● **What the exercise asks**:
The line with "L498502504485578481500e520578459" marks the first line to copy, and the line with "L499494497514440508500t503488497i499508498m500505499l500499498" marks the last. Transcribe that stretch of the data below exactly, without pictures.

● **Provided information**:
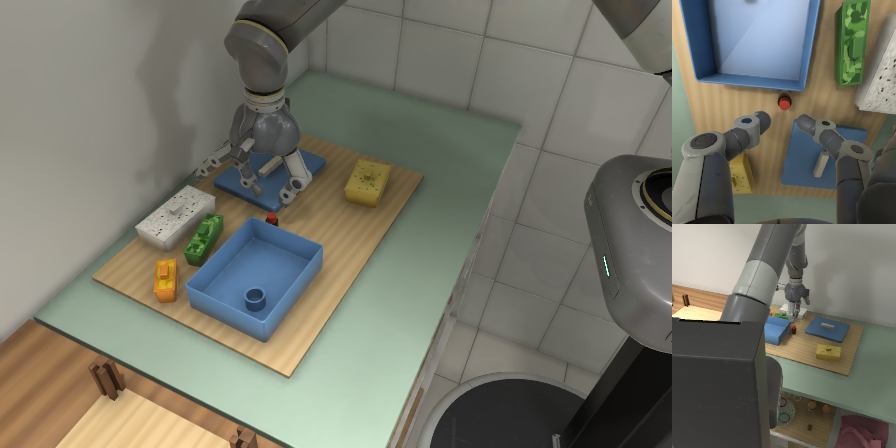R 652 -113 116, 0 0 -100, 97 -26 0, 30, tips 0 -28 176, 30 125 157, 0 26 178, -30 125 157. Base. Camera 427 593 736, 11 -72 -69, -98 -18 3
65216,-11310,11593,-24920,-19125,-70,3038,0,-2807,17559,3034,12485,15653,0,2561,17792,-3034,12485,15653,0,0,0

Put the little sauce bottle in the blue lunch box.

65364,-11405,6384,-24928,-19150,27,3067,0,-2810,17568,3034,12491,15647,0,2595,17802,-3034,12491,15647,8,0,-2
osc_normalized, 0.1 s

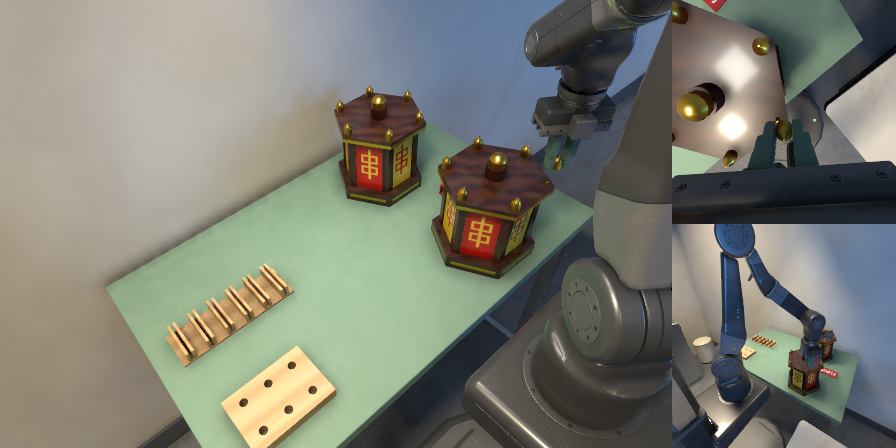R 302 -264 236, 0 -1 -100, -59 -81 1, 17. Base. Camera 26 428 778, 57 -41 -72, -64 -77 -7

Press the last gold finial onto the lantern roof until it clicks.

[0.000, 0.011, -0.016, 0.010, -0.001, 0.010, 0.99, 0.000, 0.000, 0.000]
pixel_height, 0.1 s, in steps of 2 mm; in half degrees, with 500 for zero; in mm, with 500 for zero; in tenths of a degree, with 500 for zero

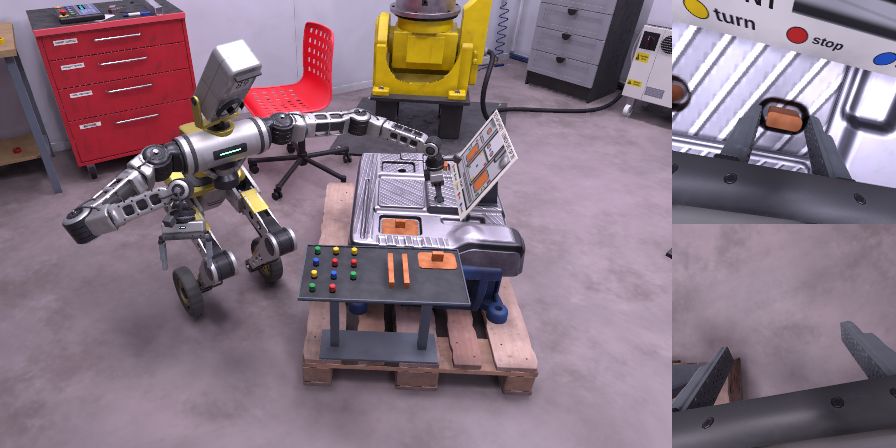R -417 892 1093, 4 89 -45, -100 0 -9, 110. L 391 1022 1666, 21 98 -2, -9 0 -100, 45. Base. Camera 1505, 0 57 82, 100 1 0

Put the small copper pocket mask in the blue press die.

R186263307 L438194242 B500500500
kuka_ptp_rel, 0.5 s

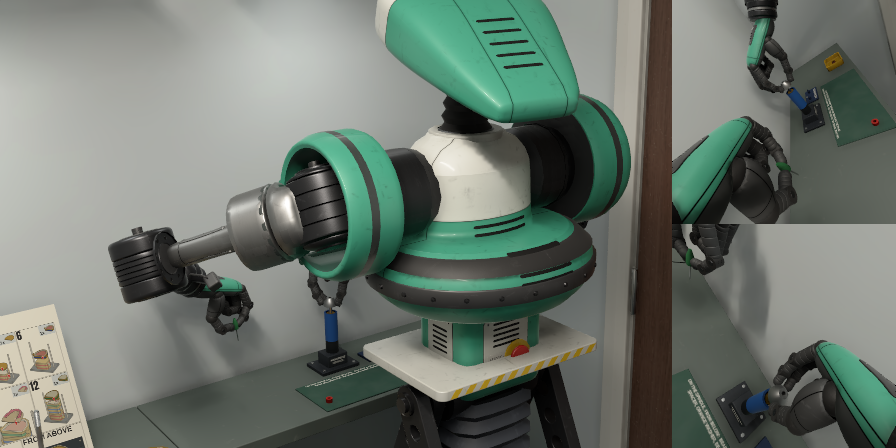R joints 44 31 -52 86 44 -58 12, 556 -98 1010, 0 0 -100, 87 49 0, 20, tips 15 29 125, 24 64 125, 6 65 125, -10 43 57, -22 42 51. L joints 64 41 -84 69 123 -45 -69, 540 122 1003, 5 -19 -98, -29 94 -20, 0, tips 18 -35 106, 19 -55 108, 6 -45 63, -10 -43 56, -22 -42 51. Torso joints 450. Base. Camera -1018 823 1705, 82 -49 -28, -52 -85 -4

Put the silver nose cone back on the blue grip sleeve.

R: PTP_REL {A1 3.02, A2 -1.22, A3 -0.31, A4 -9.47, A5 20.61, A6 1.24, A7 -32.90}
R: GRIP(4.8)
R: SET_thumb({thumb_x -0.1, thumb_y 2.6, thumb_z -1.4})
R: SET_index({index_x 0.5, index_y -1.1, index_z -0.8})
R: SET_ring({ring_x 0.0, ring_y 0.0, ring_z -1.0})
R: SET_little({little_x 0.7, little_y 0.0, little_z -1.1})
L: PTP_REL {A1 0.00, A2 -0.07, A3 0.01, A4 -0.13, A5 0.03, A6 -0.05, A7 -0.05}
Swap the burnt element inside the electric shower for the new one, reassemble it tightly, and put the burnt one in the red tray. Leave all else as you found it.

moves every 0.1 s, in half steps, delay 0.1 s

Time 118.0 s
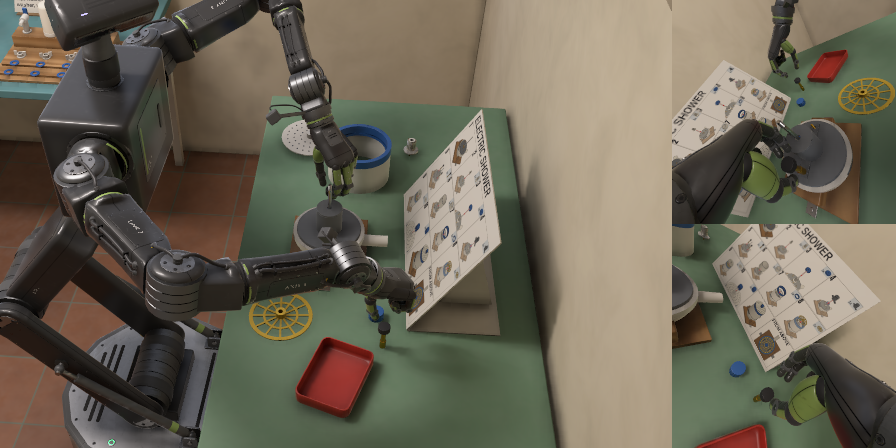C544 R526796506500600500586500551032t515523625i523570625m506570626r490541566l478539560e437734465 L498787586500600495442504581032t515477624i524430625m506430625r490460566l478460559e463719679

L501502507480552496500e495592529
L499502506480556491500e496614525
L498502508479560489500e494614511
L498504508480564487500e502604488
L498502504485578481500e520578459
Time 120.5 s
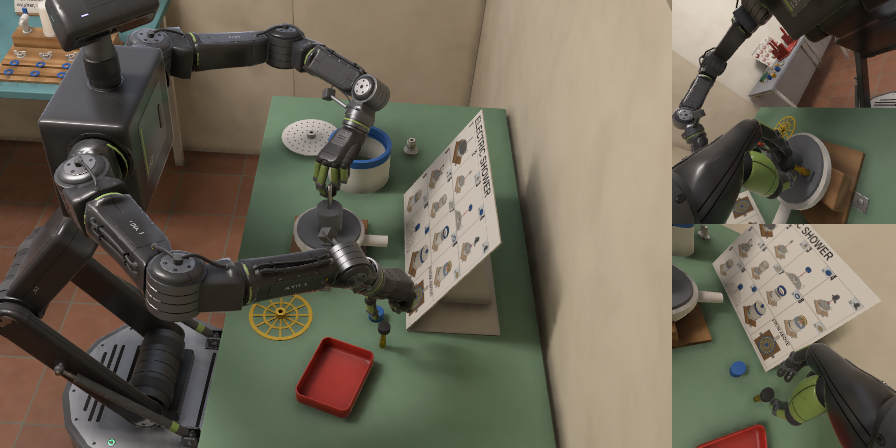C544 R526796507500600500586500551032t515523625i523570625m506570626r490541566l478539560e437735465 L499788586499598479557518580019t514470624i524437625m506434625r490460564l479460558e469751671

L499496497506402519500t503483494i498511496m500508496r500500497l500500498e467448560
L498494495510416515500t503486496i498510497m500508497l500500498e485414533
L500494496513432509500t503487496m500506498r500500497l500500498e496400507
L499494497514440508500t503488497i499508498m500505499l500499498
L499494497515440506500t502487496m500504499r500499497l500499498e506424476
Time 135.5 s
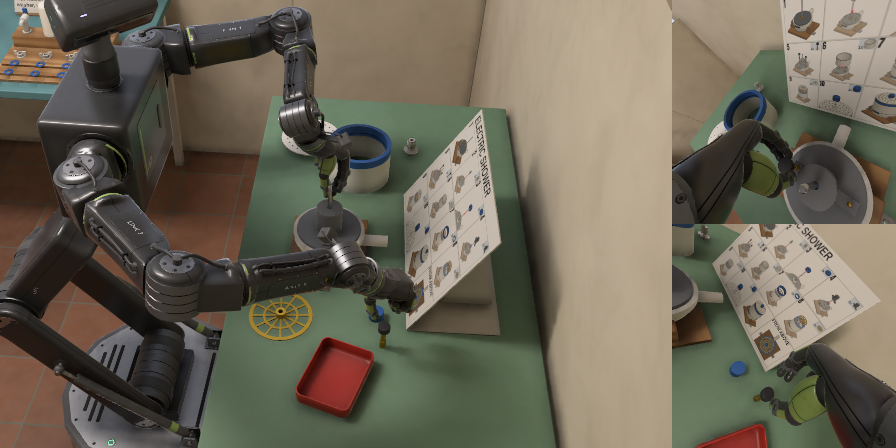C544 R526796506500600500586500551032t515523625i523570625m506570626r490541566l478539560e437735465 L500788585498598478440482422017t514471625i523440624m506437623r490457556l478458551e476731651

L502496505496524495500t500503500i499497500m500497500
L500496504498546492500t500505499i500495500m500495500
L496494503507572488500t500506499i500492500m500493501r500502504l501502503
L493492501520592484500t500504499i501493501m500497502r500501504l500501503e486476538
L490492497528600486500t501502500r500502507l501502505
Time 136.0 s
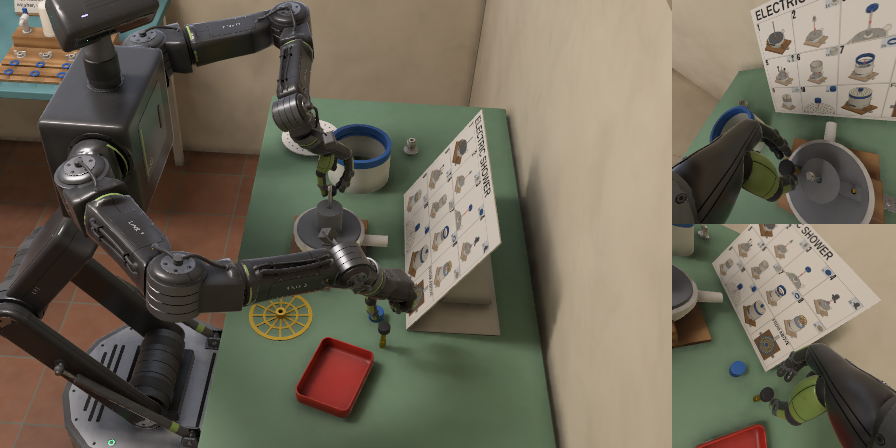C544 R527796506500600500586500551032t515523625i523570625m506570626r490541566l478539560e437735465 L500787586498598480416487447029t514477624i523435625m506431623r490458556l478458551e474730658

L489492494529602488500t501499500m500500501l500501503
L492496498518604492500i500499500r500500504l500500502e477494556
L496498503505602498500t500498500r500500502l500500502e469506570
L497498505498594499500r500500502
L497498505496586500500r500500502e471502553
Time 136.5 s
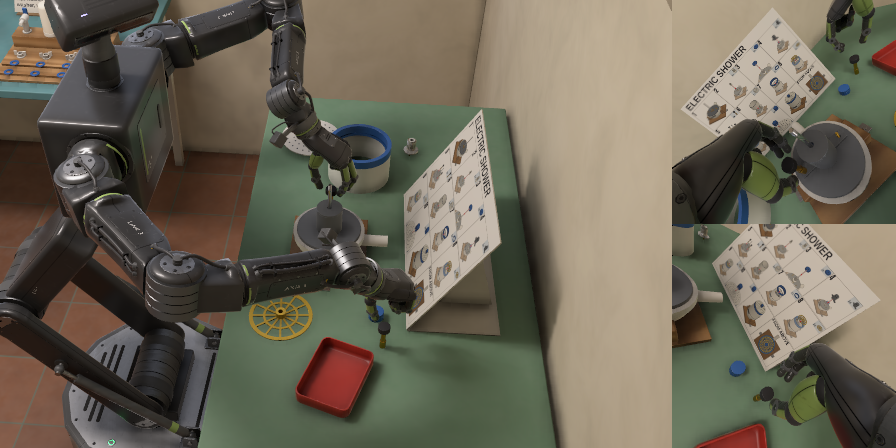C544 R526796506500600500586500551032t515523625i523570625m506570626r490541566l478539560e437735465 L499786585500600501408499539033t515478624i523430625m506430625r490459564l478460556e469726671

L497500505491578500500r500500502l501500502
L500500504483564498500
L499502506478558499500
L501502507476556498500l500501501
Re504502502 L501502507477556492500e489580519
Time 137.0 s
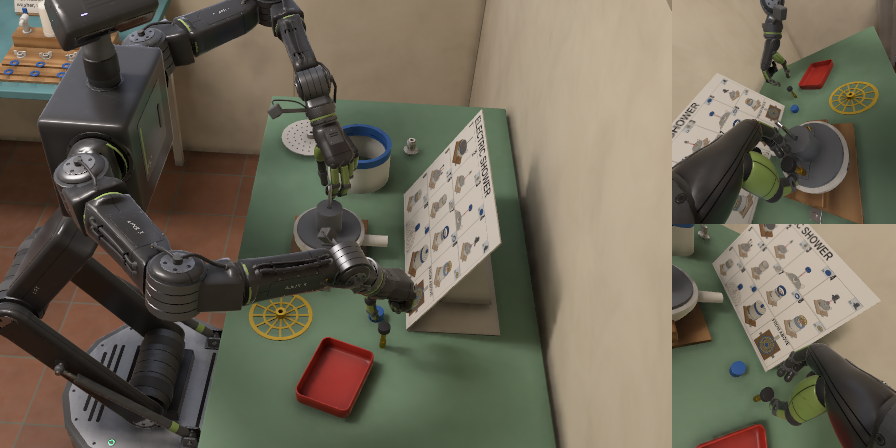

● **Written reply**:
L498502504485578481500e520578459
Time 120.5 s
C544 R526796507500600500586500551032t515523625i523570625m506570626r490541566l478539560e437735465 L499788586499598479557518580019t514470624i524437625m506434625r490460564l479460558e469751671

L499496497506402519500t503483494i498511496m500508496r500500497l500500498e467448560
L498494495510416515500t503486496i498510497m500508497l500500498e485414533
L500494496513432509500t503487496m500506498r500500497l500500498e496400507
L499494497514440508500t503488497i499508498m500505499l500499498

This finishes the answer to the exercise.